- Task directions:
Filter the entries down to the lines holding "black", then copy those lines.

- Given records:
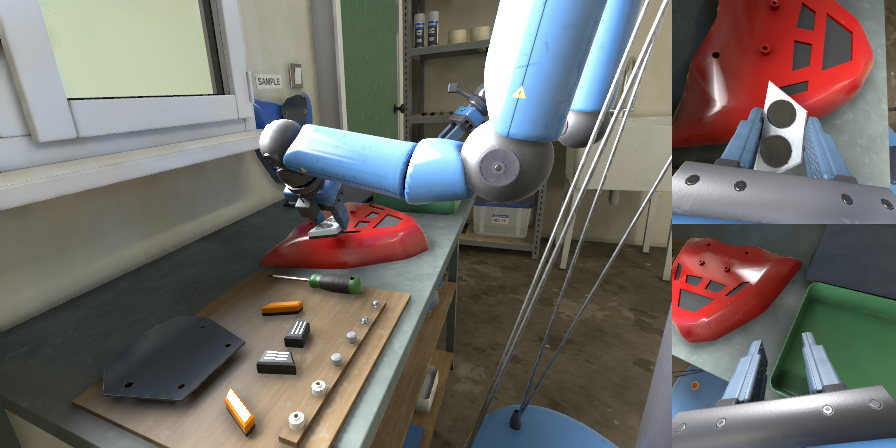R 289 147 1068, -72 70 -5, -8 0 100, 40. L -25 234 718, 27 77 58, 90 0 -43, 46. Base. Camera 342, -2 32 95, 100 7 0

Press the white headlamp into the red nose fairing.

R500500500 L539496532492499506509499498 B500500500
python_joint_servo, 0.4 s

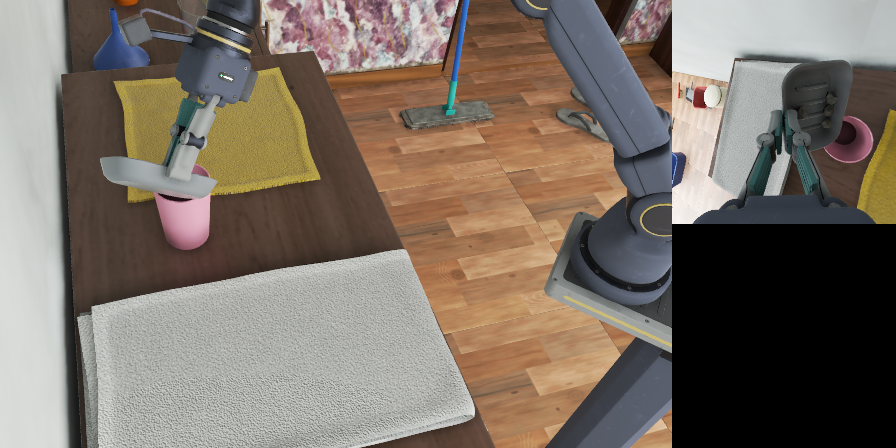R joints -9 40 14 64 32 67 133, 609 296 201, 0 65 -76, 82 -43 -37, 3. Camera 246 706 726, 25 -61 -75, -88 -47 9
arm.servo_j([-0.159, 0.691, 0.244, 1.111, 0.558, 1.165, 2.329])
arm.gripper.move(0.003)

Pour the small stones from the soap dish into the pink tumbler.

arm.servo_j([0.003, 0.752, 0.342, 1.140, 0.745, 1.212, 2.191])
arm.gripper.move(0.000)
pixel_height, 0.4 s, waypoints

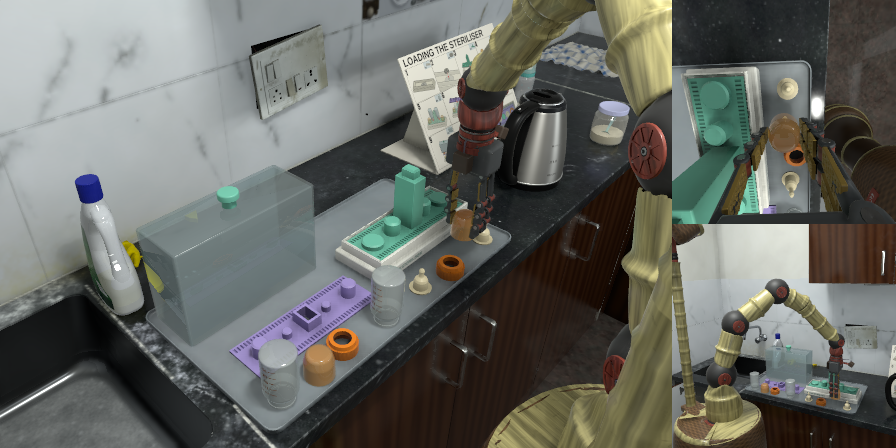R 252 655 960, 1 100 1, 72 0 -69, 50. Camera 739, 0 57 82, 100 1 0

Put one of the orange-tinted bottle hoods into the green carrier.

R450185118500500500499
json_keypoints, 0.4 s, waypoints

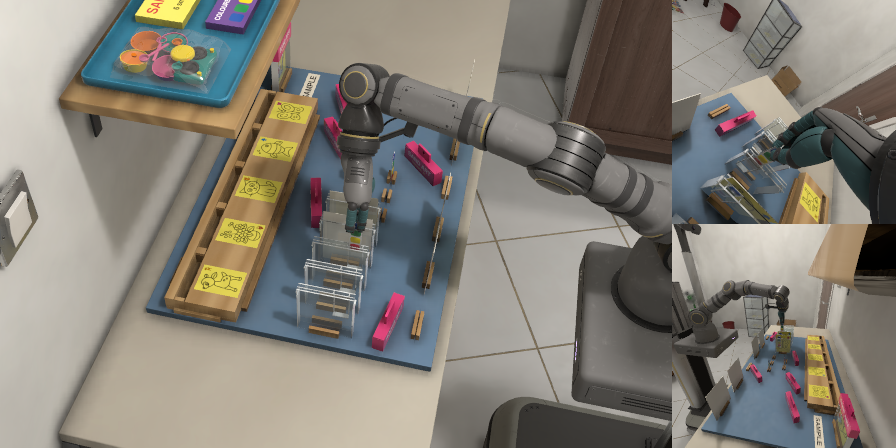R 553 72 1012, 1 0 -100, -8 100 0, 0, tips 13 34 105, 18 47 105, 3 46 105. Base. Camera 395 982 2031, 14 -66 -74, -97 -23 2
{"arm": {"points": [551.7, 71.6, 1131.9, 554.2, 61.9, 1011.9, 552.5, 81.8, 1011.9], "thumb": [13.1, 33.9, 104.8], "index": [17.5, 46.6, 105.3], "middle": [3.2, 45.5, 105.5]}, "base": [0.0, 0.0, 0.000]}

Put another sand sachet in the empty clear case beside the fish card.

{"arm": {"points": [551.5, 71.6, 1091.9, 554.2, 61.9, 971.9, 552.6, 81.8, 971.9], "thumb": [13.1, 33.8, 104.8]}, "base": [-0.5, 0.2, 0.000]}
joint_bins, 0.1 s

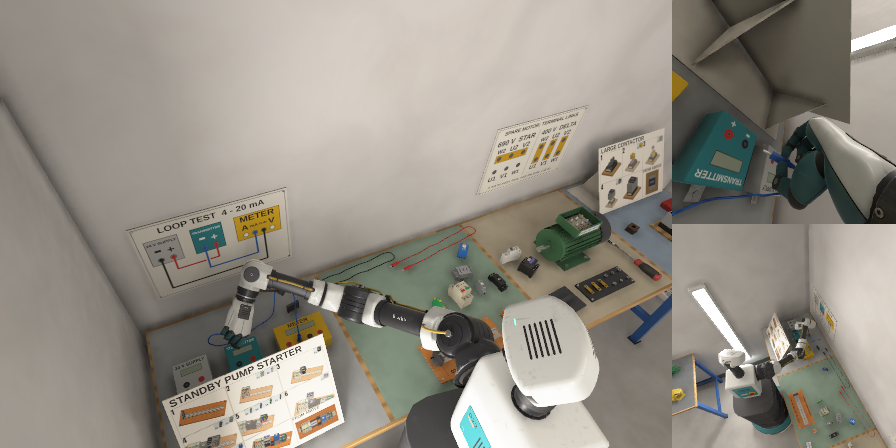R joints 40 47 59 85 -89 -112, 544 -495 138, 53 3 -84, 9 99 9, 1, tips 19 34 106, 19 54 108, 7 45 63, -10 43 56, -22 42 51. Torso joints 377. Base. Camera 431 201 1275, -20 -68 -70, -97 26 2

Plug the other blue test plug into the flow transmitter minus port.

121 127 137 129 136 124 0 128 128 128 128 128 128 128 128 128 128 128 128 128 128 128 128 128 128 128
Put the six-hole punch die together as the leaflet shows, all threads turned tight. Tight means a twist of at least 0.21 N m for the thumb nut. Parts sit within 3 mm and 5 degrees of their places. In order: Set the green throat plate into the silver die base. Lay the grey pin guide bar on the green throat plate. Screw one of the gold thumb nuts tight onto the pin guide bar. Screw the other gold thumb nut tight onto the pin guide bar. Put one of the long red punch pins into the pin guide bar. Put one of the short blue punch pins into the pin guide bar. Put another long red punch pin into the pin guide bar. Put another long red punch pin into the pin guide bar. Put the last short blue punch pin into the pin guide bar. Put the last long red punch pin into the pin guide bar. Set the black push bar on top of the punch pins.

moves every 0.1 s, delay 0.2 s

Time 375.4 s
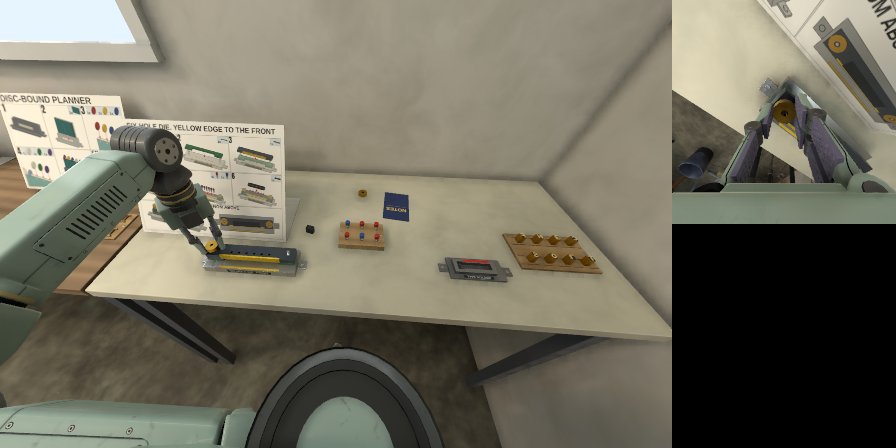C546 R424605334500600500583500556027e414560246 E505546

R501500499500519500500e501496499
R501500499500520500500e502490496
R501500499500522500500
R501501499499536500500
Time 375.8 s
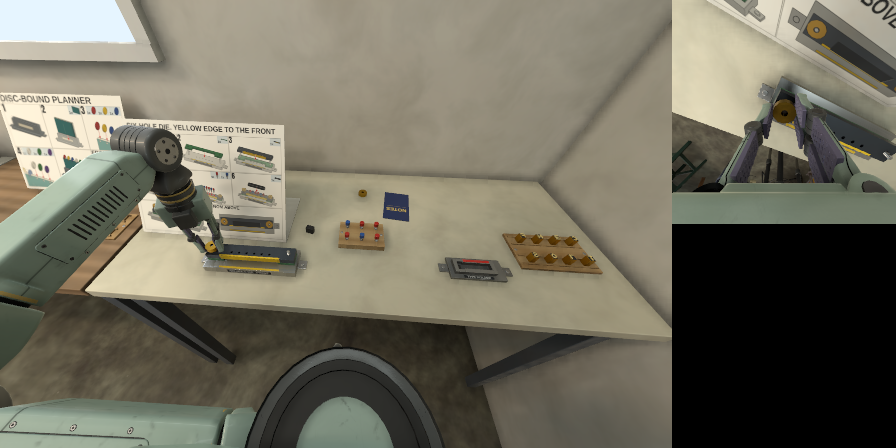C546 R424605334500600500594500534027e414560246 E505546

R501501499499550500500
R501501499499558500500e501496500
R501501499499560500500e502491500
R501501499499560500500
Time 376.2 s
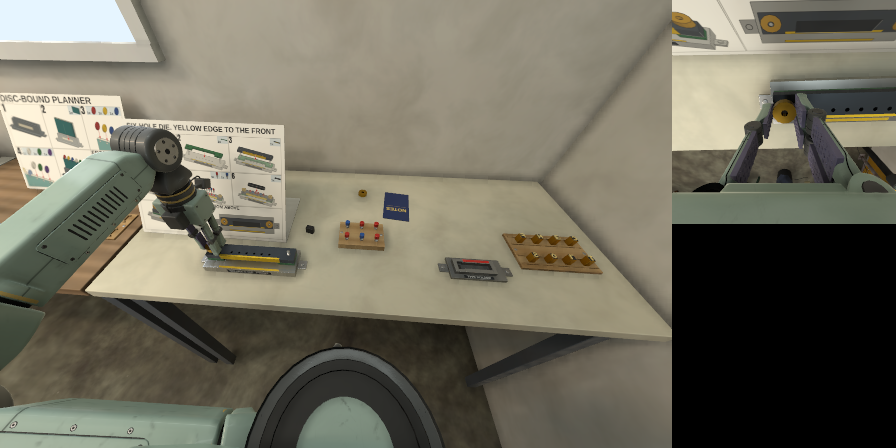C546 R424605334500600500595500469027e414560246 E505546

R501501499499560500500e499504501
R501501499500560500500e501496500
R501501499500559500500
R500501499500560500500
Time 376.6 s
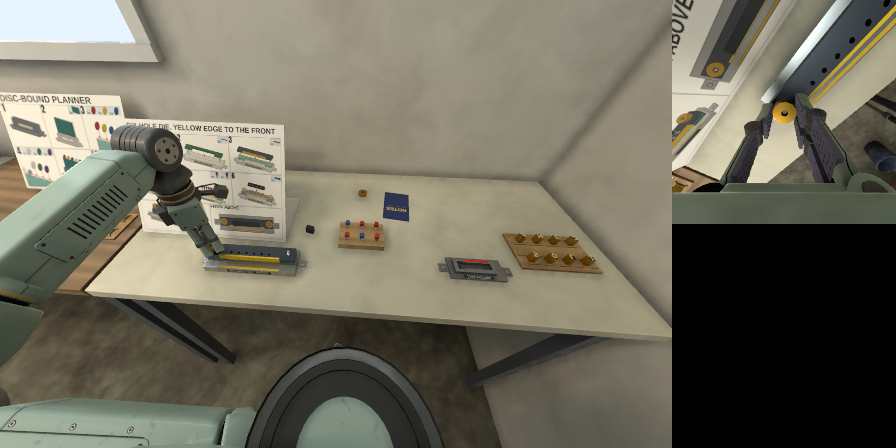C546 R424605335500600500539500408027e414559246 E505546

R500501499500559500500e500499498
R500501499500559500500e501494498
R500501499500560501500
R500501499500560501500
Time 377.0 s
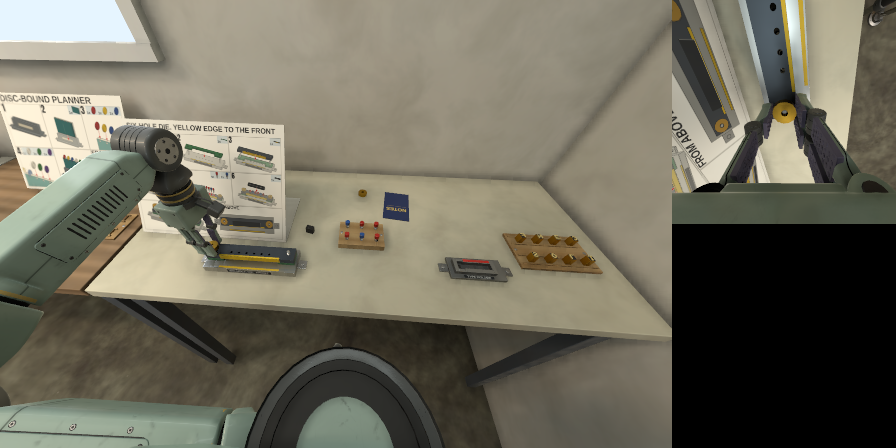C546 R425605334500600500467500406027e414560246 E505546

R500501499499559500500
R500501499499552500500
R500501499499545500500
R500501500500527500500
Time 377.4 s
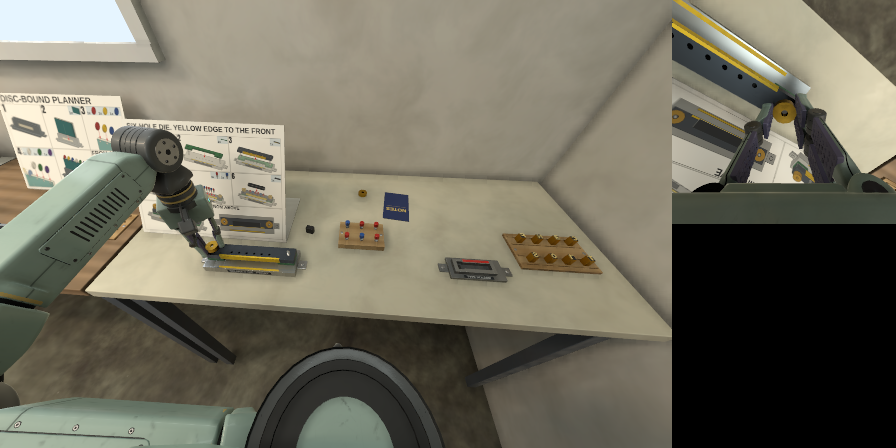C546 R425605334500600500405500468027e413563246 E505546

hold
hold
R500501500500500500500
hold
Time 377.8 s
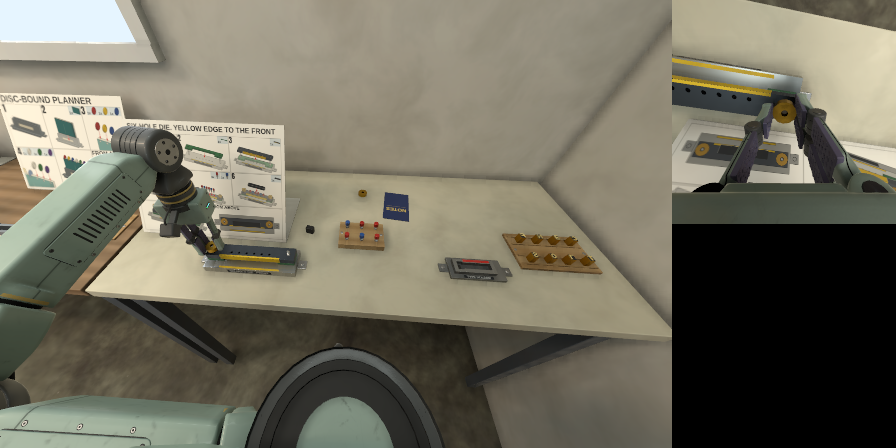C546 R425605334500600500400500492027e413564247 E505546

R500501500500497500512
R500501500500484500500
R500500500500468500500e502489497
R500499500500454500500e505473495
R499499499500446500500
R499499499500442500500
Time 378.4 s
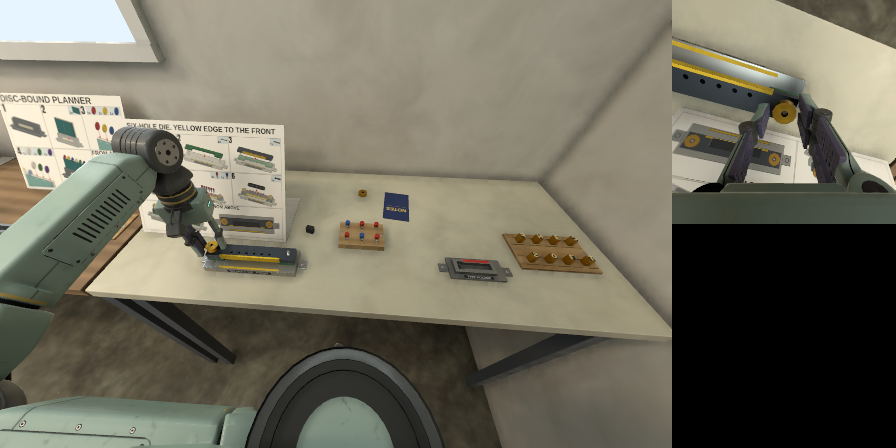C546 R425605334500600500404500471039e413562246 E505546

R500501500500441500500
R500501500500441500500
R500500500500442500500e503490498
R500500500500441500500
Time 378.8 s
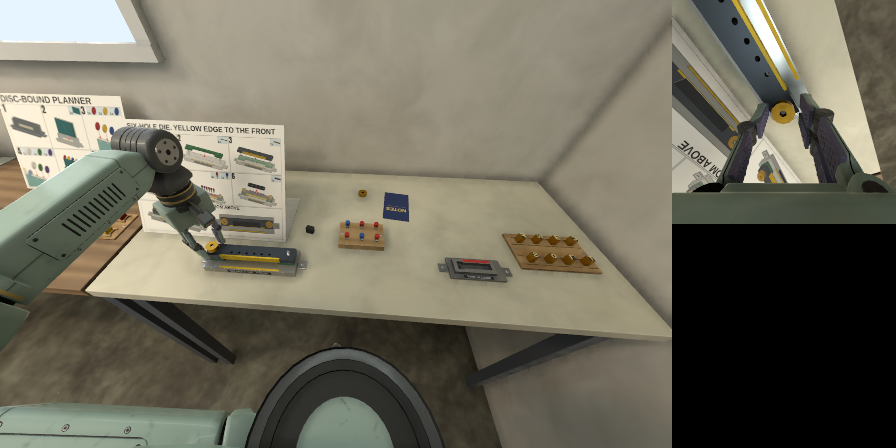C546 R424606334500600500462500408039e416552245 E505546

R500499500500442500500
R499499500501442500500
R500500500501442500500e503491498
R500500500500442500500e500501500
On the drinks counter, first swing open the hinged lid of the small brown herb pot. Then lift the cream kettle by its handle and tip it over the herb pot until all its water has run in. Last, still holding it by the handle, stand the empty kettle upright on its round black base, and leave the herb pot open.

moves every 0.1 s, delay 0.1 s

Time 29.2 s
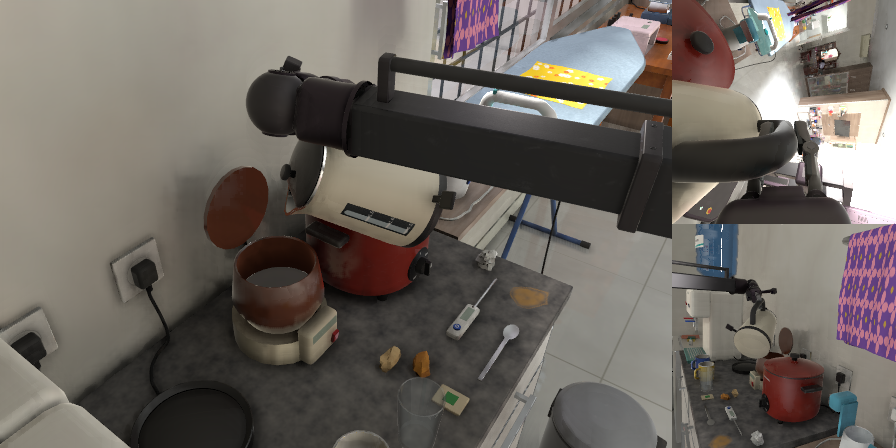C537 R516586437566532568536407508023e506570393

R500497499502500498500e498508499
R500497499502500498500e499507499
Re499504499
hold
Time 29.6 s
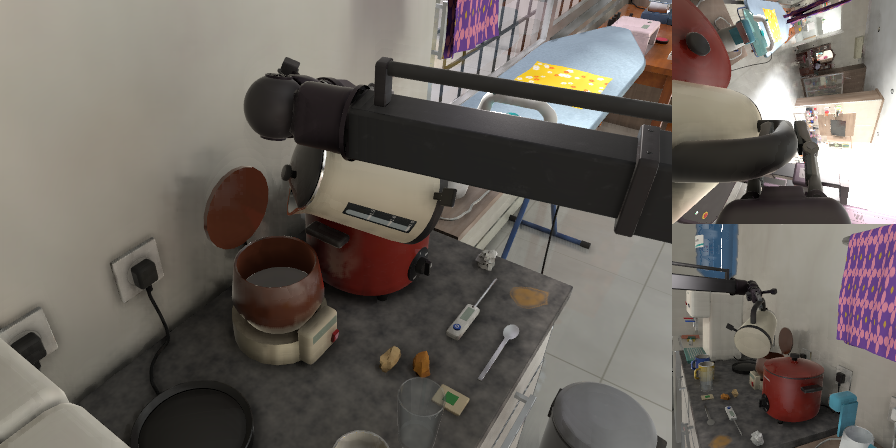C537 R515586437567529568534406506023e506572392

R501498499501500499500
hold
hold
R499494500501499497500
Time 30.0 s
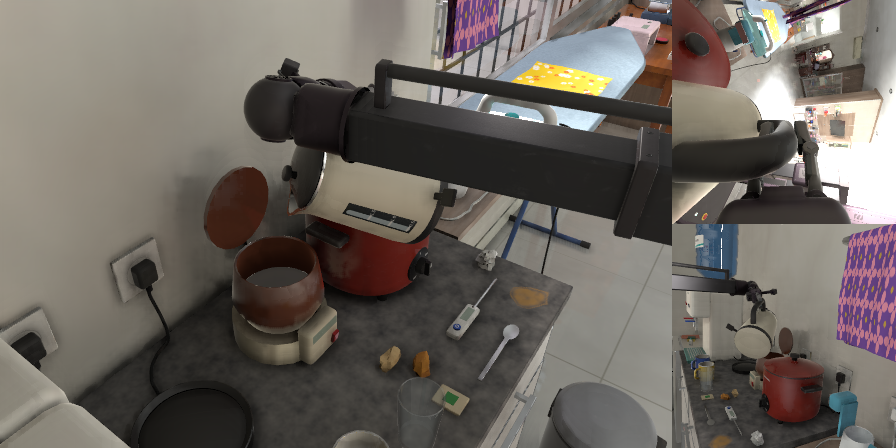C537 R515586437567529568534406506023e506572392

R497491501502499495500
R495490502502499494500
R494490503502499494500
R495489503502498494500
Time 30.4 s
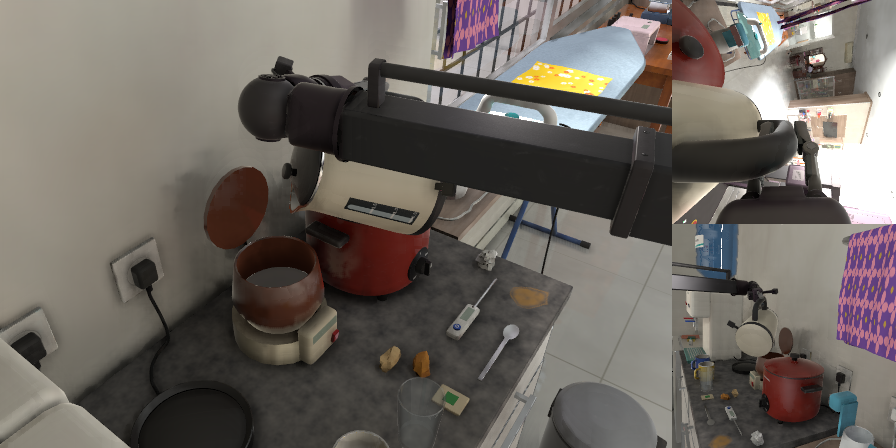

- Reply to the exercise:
Put the six-hole punch die together as the leaflet shows, all threads turned tight. Tight means a twist of at least 0.21 N m for the thumb nut. Parts sit within 3 mm and 5 degrees of their places. In order: Set the green throat plate into the silver die base. Lay the grey pin guide bar on the green throat plate. Screw one of the gold thumb nuts tight onto the pin guide bar. Screw the other gold thumb nut tight onto the pin guide bar. Put one of the long red punch pins into the pin guide bar. Put one of the short blue punch pins into the pin guide bar. Put another long red punch pin into the pin guide bar. Put another long red punch pin into the pin guide bar. Put the last short blue punch pin into the pin guide bar. Put the last long red punch pin into the pin guide bar. Set the black push bar on top of the punch pins.
On the drinks counter, first swing open the hinged lid of the small brown herb pot. Then lift the cream kettle by its handle and tip it over the herb pot until all its water has run in. Last, still holding it by the handle, stand the empty kettle upright on its round black base, and leave the herb pot open.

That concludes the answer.